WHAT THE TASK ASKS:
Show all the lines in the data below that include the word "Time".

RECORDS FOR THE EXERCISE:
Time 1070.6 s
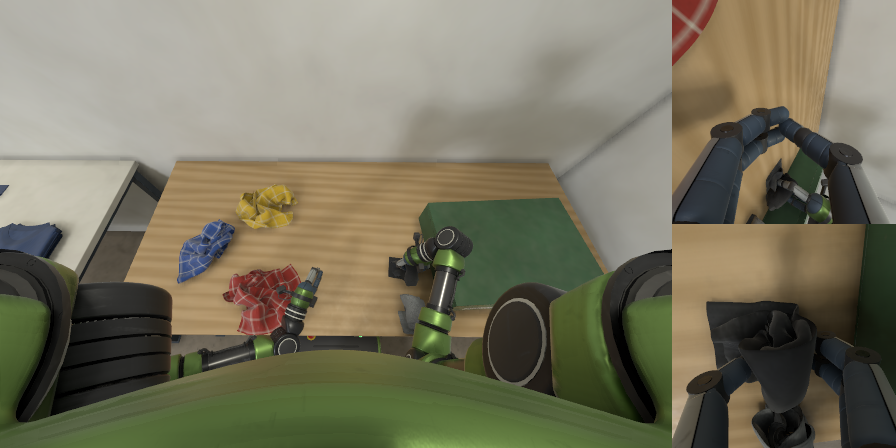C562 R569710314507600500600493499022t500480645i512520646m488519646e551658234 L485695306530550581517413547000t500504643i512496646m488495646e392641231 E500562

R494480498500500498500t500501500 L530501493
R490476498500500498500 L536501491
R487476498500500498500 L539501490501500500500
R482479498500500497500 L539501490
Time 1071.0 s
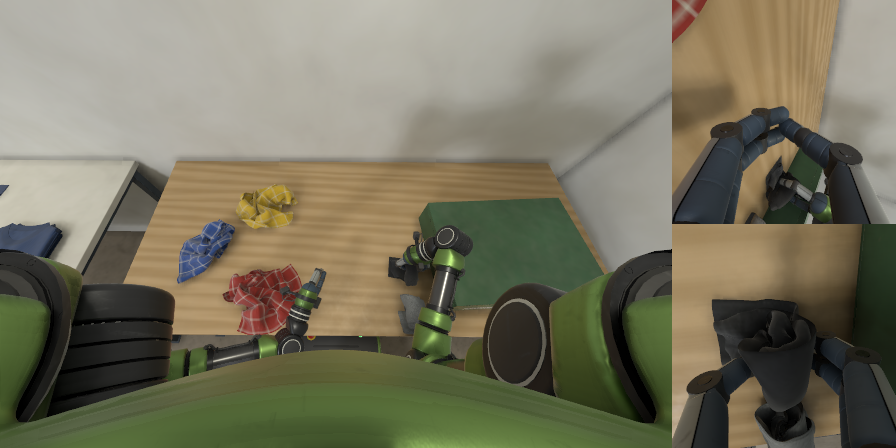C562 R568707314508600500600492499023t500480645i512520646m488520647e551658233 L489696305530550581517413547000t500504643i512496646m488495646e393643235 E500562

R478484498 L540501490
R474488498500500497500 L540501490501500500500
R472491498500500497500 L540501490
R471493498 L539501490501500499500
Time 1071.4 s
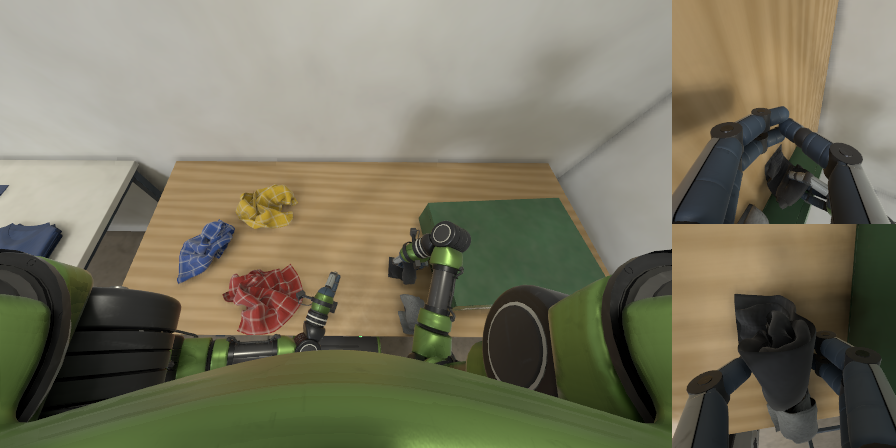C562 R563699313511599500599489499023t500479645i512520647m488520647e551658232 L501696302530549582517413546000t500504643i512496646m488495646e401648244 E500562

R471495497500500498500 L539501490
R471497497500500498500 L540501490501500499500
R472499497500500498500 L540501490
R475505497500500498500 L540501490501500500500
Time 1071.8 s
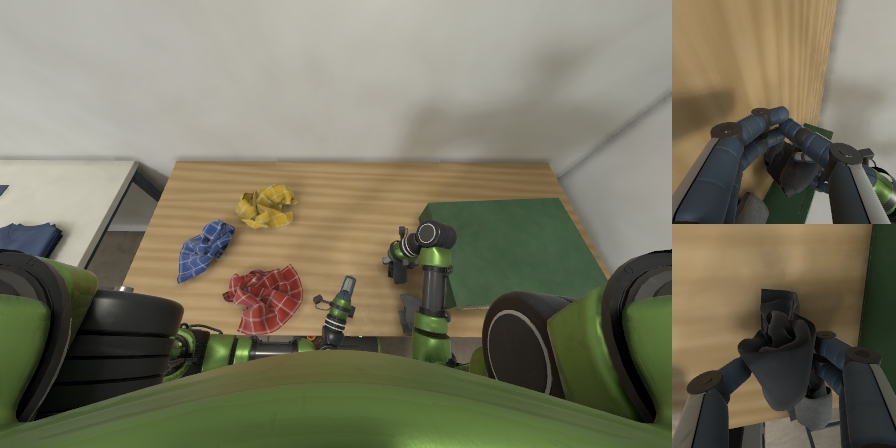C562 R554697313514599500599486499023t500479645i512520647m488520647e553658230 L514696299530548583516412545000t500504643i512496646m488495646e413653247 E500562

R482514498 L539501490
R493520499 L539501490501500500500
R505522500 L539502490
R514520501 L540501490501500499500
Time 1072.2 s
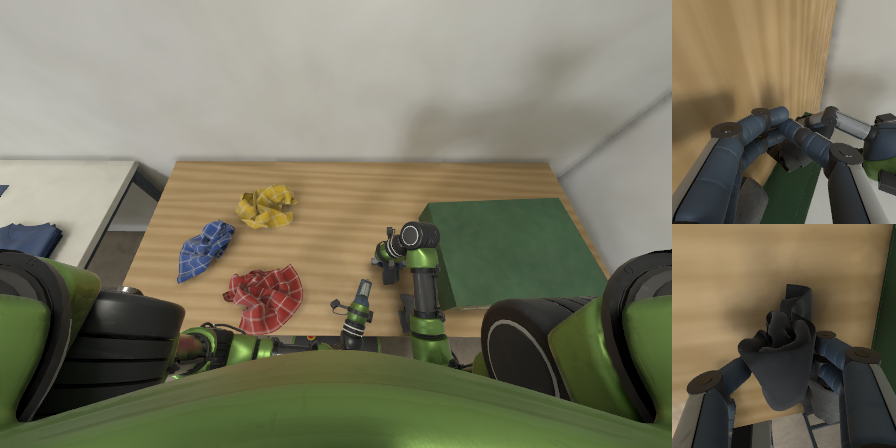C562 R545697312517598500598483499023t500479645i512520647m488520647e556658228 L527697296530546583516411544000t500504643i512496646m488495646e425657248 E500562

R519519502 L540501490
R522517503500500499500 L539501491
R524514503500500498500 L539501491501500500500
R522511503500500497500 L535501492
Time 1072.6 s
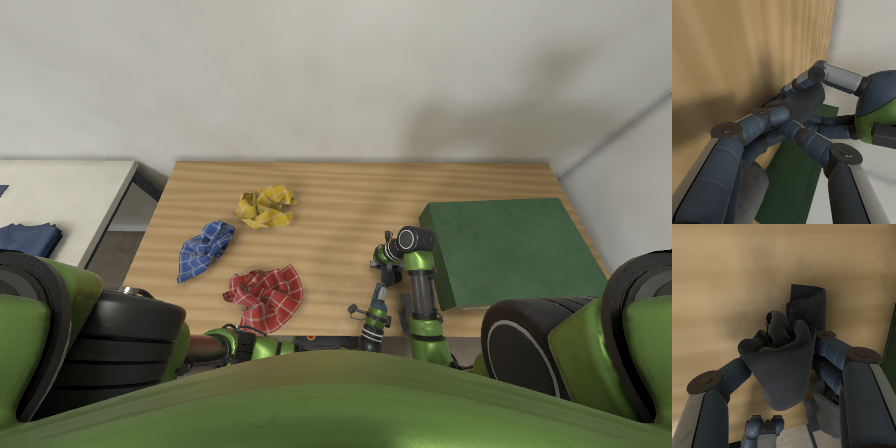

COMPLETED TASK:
Time 1070.6 s
Time 1071.0 s
Time 1071.4 s
Time 1071.8 s
Time 1072.2 s
Time 1072.6 s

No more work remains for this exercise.